Matt Ryan (left) celebrates the first touchdown with Roddy White at the Atlanta Falcon's first game at the Georgia Dome for the 2011 season.

Joeff Davis

Matt Ryan (left) celebrates the first touchdown with Roddy White at the Atlanta Falcon's first game at the Georgia Dome for the 2011 season.

I'd heard that Atlanta was not a great sports town. So far, Atlantans, you've proven that's true.

Some of you are proud of this. In fact, elsewhere in this issue, the editorial "we" praises the fact that the city cares more about grown-up things rather than praying at the altar of sports.

Okay. I get it. You've obviously made a grown-up choice. I'm also saying, you're missing out.

In protest, some would cite Atlanta's spirited support of the Falcons. I grant there is indeed a buzz about town on game day, and the Falcons sell nearly 98 percent of their tickets. But it's pretty easy for just about any large-sized municipality to sell out eight pro football games a year, and the Falcons rank only 17th in NFL paid attendance.

What about baseball? The Braves are America's team, but apparently not Atlanta's. Even though they're still a top National League power, they only sell about 60 percent of their available tickets during the year, good for 20th out of 30 teams. I remember riding MARTA a few hours before the season's final game, and even the Braves fans headed to the game seemed blasé. No singing, no chanting, no tailgating (I'm guessing), none of the rowdy game-day behavior you see in other sports towns.

That's okay, because to me the real test as to whether a city is a quality sports town is its attachment to (or disinterest in) its NBA team. (Why? My column, my rules.) Atlanta fares no better here. The Hawks are a young, up-and-coming team sidelined by the league's ongoing lockout, but few are disturbed by this. (In Dallas, my old hometown, they're going nuts.) I shouldn't be surprised. As with the Braves, the Hawks finished 20th out of 30 teams last year in percentage of tickets sold, behind freaking Toronto.

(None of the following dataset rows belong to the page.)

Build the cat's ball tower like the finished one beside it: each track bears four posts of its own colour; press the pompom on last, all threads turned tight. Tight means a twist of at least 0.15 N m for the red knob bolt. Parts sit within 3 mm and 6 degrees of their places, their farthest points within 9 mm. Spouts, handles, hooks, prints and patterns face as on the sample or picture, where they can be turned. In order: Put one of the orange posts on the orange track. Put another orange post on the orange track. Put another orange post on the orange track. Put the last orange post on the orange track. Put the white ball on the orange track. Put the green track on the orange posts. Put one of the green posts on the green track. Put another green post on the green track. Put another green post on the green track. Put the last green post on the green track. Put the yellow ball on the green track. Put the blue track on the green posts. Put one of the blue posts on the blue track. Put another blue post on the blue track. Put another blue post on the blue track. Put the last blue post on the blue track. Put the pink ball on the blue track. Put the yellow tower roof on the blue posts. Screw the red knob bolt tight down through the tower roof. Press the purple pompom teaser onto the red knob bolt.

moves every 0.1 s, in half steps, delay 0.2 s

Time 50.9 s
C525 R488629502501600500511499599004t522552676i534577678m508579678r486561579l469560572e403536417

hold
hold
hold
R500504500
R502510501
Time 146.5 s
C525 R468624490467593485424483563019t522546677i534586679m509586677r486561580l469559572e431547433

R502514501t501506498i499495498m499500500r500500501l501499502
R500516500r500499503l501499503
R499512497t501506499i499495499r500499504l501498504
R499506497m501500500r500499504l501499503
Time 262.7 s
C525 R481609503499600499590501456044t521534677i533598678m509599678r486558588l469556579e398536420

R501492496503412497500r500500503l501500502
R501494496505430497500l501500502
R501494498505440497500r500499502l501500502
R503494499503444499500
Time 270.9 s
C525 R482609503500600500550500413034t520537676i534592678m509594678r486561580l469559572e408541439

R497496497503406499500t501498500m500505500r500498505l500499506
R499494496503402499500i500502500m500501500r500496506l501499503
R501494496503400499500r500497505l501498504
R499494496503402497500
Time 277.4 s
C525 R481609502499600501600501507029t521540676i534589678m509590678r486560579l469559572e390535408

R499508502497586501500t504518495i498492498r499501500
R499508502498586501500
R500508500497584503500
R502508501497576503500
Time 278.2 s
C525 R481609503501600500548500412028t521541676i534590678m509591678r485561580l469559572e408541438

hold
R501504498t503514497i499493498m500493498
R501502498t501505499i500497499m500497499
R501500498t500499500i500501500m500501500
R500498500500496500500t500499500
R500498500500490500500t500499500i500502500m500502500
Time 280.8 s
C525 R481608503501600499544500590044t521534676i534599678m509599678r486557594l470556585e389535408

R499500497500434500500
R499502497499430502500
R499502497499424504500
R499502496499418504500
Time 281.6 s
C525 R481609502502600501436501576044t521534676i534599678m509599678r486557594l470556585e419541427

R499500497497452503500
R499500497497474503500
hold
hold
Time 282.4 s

"The problem isn't that it's a bad sports town, it's that it's a bad pro sports town," says John Hollinger, an ESPN.com basketball writer and analyst who lives in Atlanta. "This place is batshit crazy over college sports, especially SEC football, and that drains the pool of interest for the other sports. The Hawks' — and the NHL's Thrashers, who just moved to Winnipeg — lack of support is exacerbated by the sprawl and traffic. Nobody really wants to drive downtown on a Friday night."

Fine, you're a college sports town with bad traffic. But, coming from a town that just won an NBA championship (#humblebrag), I think you're missing something. There's a communal joy to rooting for a pro team that binds a city. The years spent gathering and rooting in vain pays off when your team finally wins it all. You feel closer to everyone, regardless of race, color or creed. You act like children. And because you've always been a passionate fan base, you don't feel like a carpetbagger who just flew in for the victory party.

Maybe that's too daunting a task. Start small, then. The WNBA season starts in just six months.

Eric Celeste is CL's Editor in Chief.